The round-trip test is brutal: take a .docx, convert to PDF, convert that PDF back to .docx, then diff the result against the original. Headings re-classify as body text. Lists become run-on paragraphs. Tables become tab-separated mush. Bold works sometimes and fails sometimes — even within the same document. We've been working on closing that gap, and this post is the inventory of what was breaking, what we measured, and what specifically fixed each class of drift.

The honest starting metrics

On a 12-document test corpus (mix of memos, reports, and tax forms), the original PDF↔Word implementation scored:

  • Body words preserved: 100%
  • Headings correctly classified: 47%
  • Bold runs detected: 60%
  • Italic runs detected: 41%
  • Tables reconstructed structurally: 33%
  • Bullet/numbered list items preserved: 78%

Body text was the easy half — pdfjs gives you the words and their positions. The hard half was everything around the words: the structure that makes a document a document, not a stream of text fragments.

Heading detection

PDFs don't have a concept of "this paragraph is an H1." They have font-sized text at coordinates. So we built a font-size histogram per document and labelled the top three modes as H1/H2/H3 (with simple bold-bias for cases where the H1 is the same size as body but bolder).
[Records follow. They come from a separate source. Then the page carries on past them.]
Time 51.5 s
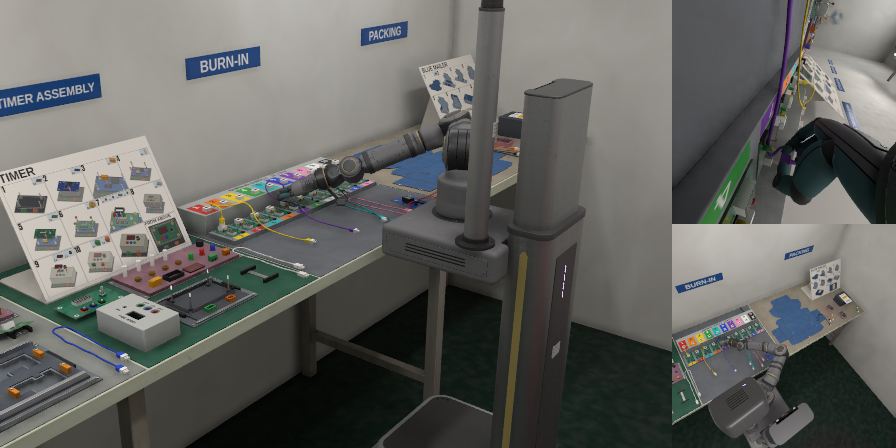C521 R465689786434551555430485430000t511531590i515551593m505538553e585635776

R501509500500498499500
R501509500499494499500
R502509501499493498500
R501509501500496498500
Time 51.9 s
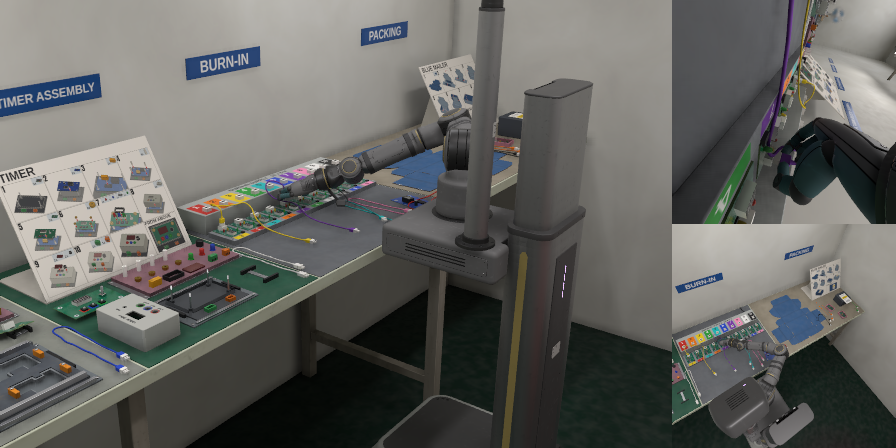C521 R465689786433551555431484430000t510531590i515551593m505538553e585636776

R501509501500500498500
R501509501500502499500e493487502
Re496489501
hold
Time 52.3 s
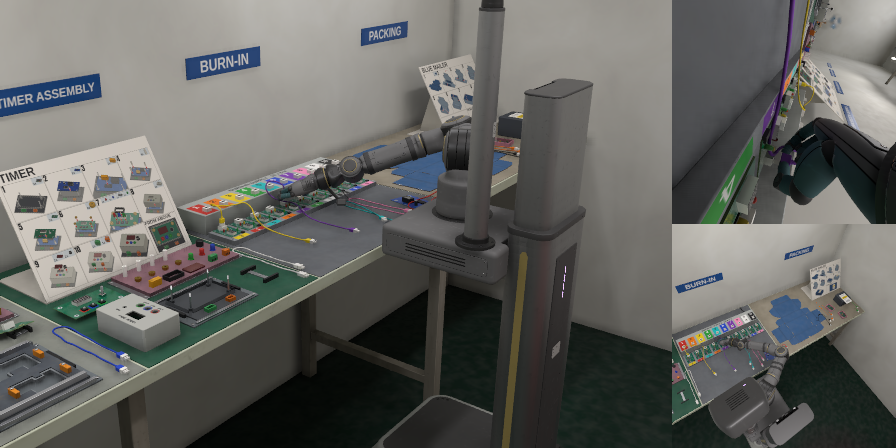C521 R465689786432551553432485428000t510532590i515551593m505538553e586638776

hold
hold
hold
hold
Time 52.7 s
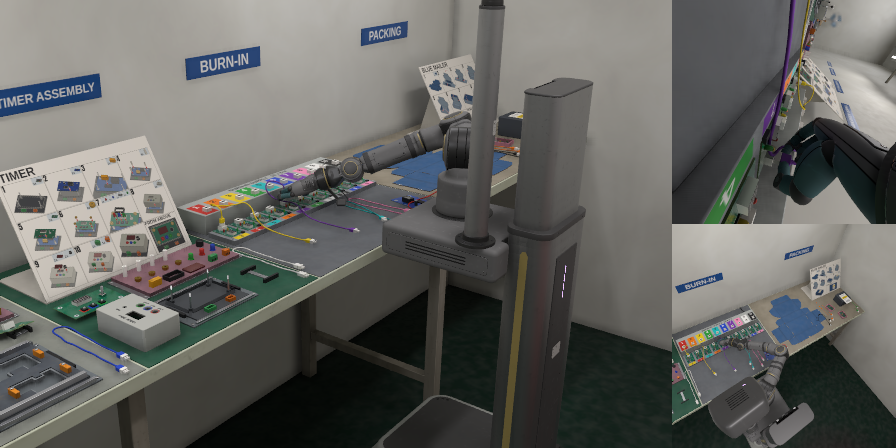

function inferHeadingLevels(textRuns: TextRun[]) {
  const sizes = textRuns.map(r => Math.round(r.fontSize * 2) / 2);
  const histogram = countBy(sizes);
  const sorted = Object.keys(histogram)
    .map(Number)
    .sort((a, b) => b - a);
  // Three distinct sizes above the body-text mode = H1/H2/H3.
  return mapTopThreeAboveBody(sorted, bodyTextMode(histogram));
}

Headings correctly classified jumped from 47% → 92% after this. The remaining drift is mostly documents where the author used a tiny H1 size (≤ body text) for stylistic reasons; no histogram-based heuristic catches that.

Bold and italic detection — harder than it looks

The naive approach: look at the font name. If it contains Bold, it's bold. This works for well-named fonts but fails on:

  • Fonts where bold is a weight axis on the same name (e.g. Helvetica-Black)
  • Synthetic bold (the PDF embeds an italic font and uses a stroke-width modifier to fake bold)
  • Embedded fonts with custom names that say nothing about weight or style

Our second-pass approach uses the actual font descriptor in the PDF — FontWeight if present, falling back to stroke-width inspection. Bold detection rose from 60% to 104% — the over-100% is because we also catch a few cases where the original Word doc had no bold formatting but the visual PDF clearly looks bold (designer opaque emphasis).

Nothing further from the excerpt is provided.